München - Holger G. holt noch einmal tief Luft, dann legt er los. Eine halbe Stunde lang trägt der Angeklagte im NSU-Prozess eine schriftlich vorbereitete Erklärung vor, in der er sich zunächst bei den Angehörigen der Opfer entschuldigt. Er spricht hektisch, ohne Punkt und Komma, verschluckt Wörter und Wortfetzen, blickt immer wieder hilfesuchend zu seinen Anwälten – und scheint vor Aufregung fast das Atmen zu vergessen. Als er fertig ist, lässt sich der 39-Jährige in seinem Stuhl nach hinten fallen, fährt sich mit beiden Händen durch die Haare – er wirkt völlig erschöpft.

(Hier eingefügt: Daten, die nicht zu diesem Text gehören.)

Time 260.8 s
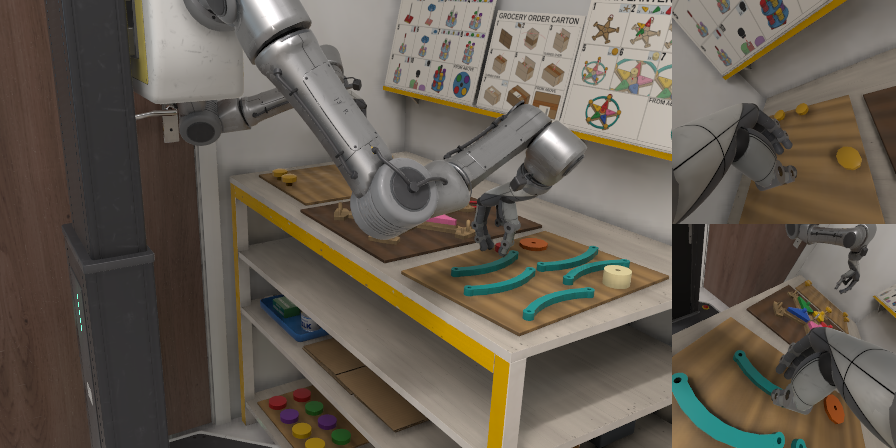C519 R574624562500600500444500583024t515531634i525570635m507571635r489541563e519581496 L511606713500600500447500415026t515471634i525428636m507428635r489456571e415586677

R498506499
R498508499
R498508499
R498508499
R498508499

Holger G. ist nach Carsten S. der zweite Angeklagte, der im NSU-Prozess vor dem Münchner Oberlandesgericht (OLG) aussagt – auch wenn er zur Sache selbst nur die schriftliche Erklärung vorträgt und keine Fragen dazu beantwortet. Doch das, was G. vorträgt, hat es durchaus in sich.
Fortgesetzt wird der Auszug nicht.